Станиславский был поразительно неугомонным человеком. Он и на старости лет считал, что только тот театр хорош, который спорит, бурлит, борется, побеждает или остается побежденным… В незаконченной статье к 40-летию МХАТ (всего за три месяца до кончины) маститый корифей, признанный апологет строгой научности, поднявший сцену на академическую высоту, с юношеской страстностью продолжал утверждать, что лучше всего, когда в искусстве живут полной жизнью, чего-то домогаются, что-то отстаивают, за что-то борются, спорят, побеждают или, напротив, остаются побежденными. Ведь только борьба создает победы и завоевания — кому как не ему знать этот суровый (горечь неизбежных поражений) и прекрасный (что еще сравнится с радостью достигнутого в борьбе успеха!) закон.

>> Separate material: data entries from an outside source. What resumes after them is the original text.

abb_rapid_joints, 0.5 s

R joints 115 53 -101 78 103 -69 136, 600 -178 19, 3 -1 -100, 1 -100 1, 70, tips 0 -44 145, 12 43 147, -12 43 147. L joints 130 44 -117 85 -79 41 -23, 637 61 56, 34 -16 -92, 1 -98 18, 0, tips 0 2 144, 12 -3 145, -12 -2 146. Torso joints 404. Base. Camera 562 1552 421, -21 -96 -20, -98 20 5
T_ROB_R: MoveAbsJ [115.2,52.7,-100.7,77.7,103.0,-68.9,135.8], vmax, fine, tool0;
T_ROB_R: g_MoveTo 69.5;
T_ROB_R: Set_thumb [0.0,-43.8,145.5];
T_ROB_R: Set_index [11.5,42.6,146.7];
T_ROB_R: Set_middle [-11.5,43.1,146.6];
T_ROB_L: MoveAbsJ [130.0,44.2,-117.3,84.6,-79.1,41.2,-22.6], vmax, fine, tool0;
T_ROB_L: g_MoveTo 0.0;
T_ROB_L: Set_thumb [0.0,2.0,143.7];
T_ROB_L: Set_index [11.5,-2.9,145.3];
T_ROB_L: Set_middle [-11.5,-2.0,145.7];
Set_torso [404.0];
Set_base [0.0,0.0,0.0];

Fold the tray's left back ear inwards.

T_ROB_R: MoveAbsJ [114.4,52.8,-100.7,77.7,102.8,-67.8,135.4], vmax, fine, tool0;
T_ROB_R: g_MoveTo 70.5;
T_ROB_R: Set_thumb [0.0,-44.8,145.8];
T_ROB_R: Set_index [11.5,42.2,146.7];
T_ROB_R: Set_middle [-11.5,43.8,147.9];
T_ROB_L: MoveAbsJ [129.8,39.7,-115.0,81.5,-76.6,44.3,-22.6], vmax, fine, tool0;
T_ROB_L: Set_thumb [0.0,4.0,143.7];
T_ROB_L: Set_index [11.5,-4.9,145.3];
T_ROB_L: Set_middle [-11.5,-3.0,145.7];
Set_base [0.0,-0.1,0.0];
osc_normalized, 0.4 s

И потому хуже всего, когда в искусстве все спокойно, все налажено, определено, узаконено, не требует споров, борьбы, напряжения, а следовательно, и побед. Искусство и артисты, которые не идут вперед, тем самым пятятся назад… В этих предсмертных раздумьях-напутствиях словно таилась подспудная тревога за судьбу нашего театра последующего этапа, где самыми пагубными для искусства стали чиновничья регламентация, бюрократическая опека и административный натиск, удушавшие творческую свободу и поиск.

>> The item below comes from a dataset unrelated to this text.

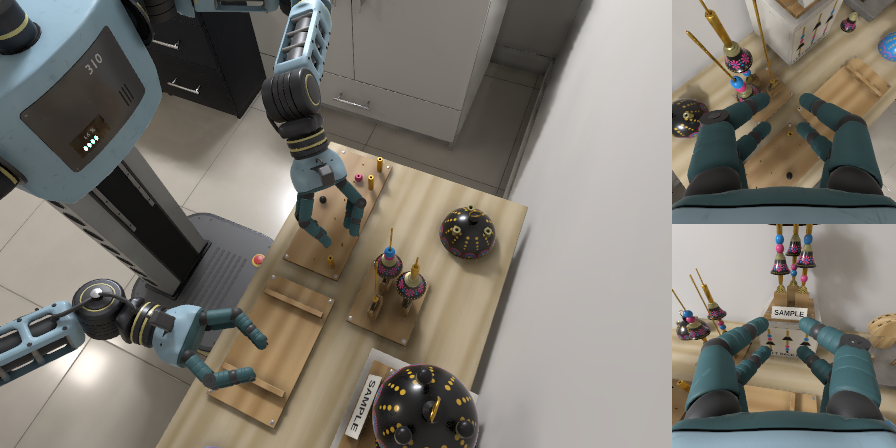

И перед самой кончиной Станиславский работал, не думая о ней. Он верил, что смертью прерывается, но не завершается путь человека. В его книгах, поздних письмах, статьях встречаются изредка рассуждения о земных сроках, но нет слов о смерти — он просто не считал нужным сосредоточиваться на мыслях о ней… И не был он никогда ни скучным ментором, ни унылым пуристом, ни сухим догматиком, ни вздорным капризным деспотом. Таким его пытались представить враги, которых имелось с избытком при жизни, не убавилось после смерти, да и в наше время число недругов великого художника (нередко в масках друзей) не иссякает. Невероятная строгость и серьезность в нем сочетались с любовью к шутке, юмору, к радостям жизни (но обязательно надо уточнить — к чистым радостям). Ученый, теоретик, дознавшийся до самых глубин духовной сущности искусства, соединялся в нем с фантазером, выдумщиком, обожавшим «придумывать чертовщину», увлекавшимся фантастикой на сцене, мечтавшим на склоне лет о «потрясающей, оглоушивающей, осеняющей неожиданности» на сцене, об игре, которая «прекрасна своим смелым пренебрежением к обычной красоте… своей смелой нелогичностью, ритмична аритмичностью, психологична своим отрицанием обычной общепринятой психологии… сильна порывами… нарушает все обычные правила».